The statute (paragraph 3872, Civil Code, tit. “Absolute Divorce”) provides for the keeping open of the judgment in reference to the care, custody or maintenance of the children of the parties and for the amendment, revision and alteration thereof as the circumstances of the parties and welfare of the children may require. It provides that either of the parties may file a petition in the court at any time, or from time to time after the entry of final decree, setting forth the changed circumstances of the parents and the reason for asking for a modification of the decree. In this proceeding the method pointed out by the statute was followed by the appellee. The appellant filed an answer traversing the allegations qí the petition. Thus an issue was formed upon which a trial was necessary.
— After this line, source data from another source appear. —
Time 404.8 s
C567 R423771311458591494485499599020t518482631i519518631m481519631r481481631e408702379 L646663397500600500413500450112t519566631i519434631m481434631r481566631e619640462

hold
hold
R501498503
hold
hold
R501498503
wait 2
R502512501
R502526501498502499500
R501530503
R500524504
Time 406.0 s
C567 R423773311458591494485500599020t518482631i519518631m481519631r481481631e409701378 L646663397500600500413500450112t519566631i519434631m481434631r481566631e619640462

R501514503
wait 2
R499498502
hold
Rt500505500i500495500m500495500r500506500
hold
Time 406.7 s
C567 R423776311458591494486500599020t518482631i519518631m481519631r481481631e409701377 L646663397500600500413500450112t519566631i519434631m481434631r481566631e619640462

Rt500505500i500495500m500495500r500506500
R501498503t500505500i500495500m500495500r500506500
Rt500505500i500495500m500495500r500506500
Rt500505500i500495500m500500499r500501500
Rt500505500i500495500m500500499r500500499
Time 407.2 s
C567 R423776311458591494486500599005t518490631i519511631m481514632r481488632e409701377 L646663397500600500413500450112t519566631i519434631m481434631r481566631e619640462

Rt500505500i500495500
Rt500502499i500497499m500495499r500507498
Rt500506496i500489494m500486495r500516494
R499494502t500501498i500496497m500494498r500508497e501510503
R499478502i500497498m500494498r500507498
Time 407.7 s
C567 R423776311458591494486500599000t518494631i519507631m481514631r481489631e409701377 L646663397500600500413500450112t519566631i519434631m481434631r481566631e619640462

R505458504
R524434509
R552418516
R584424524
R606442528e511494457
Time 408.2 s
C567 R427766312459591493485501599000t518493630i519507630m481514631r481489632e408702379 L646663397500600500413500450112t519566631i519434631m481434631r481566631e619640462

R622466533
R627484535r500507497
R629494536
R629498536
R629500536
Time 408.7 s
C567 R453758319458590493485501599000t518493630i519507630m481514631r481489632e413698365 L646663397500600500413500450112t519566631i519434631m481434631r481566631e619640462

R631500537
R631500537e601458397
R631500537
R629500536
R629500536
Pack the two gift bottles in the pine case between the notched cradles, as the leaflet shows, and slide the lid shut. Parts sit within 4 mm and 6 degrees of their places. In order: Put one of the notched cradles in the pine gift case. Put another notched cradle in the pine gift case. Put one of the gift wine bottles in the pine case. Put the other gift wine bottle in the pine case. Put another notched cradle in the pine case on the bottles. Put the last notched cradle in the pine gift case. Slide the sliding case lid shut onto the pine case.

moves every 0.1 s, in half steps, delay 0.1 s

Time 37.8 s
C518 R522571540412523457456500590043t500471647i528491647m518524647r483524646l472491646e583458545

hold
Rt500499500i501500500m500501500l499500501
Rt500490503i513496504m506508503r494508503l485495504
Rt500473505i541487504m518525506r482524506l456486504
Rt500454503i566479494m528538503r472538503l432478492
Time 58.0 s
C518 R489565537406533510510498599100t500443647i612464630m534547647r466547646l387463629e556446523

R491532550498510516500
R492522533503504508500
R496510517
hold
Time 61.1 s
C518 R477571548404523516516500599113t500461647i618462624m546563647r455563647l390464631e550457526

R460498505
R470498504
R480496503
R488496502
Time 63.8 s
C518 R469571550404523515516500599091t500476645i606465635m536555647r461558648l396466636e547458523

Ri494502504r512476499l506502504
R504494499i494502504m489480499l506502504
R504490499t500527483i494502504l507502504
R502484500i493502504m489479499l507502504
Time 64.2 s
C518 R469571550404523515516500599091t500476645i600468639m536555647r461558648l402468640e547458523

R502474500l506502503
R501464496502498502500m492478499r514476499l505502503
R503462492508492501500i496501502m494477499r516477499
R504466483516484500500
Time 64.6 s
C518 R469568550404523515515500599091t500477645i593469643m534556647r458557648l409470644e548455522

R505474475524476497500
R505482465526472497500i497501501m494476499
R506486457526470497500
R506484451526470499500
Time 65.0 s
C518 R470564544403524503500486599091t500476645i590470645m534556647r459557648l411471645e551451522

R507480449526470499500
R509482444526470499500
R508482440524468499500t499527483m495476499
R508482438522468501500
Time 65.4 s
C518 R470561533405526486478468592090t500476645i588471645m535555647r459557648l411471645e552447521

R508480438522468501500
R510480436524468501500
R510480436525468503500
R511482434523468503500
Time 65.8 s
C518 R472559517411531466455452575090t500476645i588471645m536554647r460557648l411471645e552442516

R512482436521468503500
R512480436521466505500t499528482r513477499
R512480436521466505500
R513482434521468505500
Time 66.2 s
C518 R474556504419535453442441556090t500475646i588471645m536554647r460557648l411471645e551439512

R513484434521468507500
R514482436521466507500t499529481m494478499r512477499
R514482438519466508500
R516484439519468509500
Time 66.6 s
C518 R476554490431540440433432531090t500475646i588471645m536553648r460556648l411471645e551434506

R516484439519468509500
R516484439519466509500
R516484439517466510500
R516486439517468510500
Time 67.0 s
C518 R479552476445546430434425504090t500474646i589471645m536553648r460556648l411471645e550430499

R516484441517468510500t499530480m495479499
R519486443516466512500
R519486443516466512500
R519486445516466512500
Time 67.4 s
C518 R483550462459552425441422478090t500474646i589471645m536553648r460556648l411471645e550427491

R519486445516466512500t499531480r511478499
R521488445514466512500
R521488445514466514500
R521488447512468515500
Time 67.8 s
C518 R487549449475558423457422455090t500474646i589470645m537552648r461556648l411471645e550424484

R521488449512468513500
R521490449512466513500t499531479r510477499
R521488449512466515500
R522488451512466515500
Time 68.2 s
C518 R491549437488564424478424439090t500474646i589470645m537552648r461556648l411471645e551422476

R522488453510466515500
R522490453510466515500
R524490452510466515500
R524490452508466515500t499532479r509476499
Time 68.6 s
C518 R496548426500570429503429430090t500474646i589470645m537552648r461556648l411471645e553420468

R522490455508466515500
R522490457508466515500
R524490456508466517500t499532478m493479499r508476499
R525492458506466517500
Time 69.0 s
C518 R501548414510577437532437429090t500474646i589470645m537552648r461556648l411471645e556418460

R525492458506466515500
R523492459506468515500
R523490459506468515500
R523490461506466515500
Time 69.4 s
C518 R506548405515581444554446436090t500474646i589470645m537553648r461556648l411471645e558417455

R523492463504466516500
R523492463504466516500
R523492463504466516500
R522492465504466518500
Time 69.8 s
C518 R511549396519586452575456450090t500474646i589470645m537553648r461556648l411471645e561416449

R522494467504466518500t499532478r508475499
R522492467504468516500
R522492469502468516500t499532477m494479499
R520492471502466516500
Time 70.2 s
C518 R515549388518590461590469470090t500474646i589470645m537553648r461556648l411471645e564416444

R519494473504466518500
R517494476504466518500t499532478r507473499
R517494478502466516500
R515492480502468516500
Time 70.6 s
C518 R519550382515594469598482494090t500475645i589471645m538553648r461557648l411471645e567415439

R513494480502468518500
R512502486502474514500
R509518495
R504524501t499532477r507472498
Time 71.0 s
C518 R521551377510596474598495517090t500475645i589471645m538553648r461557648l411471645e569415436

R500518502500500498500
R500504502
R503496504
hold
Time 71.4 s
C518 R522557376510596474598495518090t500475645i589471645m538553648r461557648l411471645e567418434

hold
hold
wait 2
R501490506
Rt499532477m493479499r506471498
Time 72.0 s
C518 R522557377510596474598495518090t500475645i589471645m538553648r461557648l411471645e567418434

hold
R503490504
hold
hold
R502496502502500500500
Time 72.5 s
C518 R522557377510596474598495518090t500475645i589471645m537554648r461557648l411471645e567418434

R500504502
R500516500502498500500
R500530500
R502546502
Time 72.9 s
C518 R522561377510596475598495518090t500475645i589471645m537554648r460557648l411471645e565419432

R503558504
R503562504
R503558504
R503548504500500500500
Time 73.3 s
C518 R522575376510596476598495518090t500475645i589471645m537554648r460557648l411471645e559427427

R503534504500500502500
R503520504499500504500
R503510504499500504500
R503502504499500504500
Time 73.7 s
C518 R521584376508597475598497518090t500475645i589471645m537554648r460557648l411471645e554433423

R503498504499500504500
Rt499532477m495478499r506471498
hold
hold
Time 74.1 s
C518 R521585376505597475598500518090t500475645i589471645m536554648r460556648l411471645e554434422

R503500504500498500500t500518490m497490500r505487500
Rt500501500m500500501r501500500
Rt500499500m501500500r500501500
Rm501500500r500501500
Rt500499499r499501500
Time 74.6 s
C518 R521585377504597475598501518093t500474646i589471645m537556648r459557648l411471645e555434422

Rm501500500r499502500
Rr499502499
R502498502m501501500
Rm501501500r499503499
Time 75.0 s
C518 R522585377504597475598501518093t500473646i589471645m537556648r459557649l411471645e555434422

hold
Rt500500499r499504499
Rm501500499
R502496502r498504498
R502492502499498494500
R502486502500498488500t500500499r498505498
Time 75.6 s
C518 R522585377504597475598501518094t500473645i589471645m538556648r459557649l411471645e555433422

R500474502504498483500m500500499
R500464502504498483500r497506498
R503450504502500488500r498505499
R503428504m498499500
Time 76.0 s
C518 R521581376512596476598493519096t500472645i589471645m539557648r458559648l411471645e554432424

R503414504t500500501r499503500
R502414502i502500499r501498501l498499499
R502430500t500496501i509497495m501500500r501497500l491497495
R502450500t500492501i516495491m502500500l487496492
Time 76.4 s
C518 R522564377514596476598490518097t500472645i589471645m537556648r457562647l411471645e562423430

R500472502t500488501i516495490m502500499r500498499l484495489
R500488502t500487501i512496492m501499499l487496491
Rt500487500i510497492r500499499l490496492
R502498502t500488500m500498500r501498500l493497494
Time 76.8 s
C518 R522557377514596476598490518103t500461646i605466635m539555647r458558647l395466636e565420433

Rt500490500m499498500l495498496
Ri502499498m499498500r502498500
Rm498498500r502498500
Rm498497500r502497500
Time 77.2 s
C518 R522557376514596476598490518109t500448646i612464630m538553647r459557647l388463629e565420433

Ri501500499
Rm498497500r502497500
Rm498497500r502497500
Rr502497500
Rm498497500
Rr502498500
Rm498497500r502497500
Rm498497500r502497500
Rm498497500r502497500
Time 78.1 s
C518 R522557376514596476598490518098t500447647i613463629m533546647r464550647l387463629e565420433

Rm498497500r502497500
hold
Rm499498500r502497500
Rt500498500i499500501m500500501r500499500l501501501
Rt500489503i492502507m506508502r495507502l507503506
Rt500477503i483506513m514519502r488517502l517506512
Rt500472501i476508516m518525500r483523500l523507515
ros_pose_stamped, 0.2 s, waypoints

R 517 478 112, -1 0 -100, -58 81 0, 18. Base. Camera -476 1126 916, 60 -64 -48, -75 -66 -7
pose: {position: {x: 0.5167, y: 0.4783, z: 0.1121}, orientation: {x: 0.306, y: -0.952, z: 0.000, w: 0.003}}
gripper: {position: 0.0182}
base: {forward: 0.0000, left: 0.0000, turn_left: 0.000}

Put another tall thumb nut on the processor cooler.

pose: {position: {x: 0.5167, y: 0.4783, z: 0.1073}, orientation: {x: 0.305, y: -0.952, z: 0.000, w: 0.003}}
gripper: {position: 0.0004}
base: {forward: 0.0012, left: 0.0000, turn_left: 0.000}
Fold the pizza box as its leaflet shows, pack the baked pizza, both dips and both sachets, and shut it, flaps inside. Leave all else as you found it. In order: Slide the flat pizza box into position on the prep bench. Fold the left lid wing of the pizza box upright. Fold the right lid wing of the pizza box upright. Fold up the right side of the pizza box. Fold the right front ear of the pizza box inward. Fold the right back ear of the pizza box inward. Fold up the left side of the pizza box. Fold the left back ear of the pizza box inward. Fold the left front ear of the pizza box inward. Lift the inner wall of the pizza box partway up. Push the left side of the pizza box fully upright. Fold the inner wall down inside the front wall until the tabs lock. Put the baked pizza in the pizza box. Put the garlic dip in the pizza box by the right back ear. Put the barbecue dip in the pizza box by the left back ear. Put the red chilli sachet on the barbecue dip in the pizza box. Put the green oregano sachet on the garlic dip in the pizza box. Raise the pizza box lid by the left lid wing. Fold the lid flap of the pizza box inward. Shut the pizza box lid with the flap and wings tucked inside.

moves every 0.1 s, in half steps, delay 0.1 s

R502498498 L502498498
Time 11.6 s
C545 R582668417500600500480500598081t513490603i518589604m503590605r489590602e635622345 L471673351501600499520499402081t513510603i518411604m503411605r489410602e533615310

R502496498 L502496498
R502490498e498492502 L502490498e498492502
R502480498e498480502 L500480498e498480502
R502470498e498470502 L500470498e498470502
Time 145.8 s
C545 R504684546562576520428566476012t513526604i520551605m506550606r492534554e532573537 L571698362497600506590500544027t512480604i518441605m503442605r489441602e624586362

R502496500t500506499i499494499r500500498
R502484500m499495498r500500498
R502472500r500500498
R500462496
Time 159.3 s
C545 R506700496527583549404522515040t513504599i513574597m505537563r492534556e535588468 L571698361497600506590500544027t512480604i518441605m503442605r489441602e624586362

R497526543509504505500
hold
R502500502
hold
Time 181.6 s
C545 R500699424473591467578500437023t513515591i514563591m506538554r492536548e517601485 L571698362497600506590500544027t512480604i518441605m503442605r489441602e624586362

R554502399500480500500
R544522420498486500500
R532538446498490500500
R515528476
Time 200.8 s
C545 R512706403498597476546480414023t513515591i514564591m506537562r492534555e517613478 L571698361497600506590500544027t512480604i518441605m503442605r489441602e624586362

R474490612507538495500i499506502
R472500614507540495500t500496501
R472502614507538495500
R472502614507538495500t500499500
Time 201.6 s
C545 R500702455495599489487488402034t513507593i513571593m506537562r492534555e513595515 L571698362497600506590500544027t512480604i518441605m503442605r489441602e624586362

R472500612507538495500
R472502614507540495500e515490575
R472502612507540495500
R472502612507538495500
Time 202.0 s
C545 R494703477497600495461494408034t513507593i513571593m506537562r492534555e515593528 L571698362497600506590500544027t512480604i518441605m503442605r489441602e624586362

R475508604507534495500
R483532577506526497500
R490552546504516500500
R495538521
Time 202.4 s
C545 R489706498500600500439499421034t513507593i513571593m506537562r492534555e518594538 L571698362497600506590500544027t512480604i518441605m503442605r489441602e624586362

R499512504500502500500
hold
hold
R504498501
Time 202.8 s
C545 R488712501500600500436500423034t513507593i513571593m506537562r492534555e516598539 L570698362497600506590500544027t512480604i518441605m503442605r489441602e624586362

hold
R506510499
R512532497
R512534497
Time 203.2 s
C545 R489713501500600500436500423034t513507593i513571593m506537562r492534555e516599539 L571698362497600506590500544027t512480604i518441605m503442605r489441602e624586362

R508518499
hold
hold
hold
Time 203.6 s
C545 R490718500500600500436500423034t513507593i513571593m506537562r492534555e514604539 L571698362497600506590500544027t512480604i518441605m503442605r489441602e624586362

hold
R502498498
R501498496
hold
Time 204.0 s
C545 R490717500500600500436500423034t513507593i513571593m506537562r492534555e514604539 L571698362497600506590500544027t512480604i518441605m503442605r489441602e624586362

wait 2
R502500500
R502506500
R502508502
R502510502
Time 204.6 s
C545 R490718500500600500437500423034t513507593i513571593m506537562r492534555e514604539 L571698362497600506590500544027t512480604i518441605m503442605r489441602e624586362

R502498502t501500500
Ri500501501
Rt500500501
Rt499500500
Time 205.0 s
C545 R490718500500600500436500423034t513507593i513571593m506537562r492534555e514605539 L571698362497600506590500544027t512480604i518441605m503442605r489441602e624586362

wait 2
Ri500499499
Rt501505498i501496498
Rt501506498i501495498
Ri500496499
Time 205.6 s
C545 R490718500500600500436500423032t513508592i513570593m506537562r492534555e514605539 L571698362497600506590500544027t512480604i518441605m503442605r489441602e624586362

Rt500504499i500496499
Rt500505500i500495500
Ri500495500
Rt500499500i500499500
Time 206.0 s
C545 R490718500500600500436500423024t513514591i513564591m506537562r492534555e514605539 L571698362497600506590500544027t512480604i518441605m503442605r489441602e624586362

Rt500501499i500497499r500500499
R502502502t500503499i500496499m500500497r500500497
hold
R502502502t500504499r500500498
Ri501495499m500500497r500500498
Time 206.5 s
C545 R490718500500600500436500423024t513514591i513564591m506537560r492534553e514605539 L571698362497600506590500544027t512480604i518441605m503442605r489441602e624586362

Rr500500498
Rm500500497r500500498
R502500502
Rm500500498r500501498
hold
A “civil action” has been defined as:
*313“The legal demand of one’s right or rights; the lawful demand of one’s right or rights; the lawful demand of one’s rights in the form given by law; a demand of a right in a court of justice; the lawful demand of one’s right in a court of justice; the legal and formal demand of one’s rights from another person or party, made and insisted on in a court of justice; a claim made before a tribunal; an assertion in a court of justice of a right given by law; a demand or legal proceeding in a court of justice to secure one’s rights; the prosecution of some demand in a court of justice; the means by which men litigate with each other; the means that the law has provided to put the cause of action into effect; the formal means or method of pursuing and recovering one’s right in a court of justice; the rightful method of obtaining in court what is due to anyone; the prescribed mode of enforcing a right in the proper tribunal; a remedial instrument of justice whereby redress is obtained for any wrong committed or right withheld; a proceeding in court whether of equity or law.” 1 Corpus Juris., p. 924.
The proceeding instituted in this case by petition partakes of all the essential elements of a civil action. It is a lawful demand for a legal right in accordance with the procedure prescribed by the statute, and, we think, is one of the kind of civil actions brought in the superior court described and mentioned in paragraph 500, supra.
The denial of the application for a change of judges by the trial court was error.
The judgment is reversed and cause remanded, with directions that proceedings be had in accordance with this opinion.
FRANKLIN and CUNNINGHAM, JJ., concur.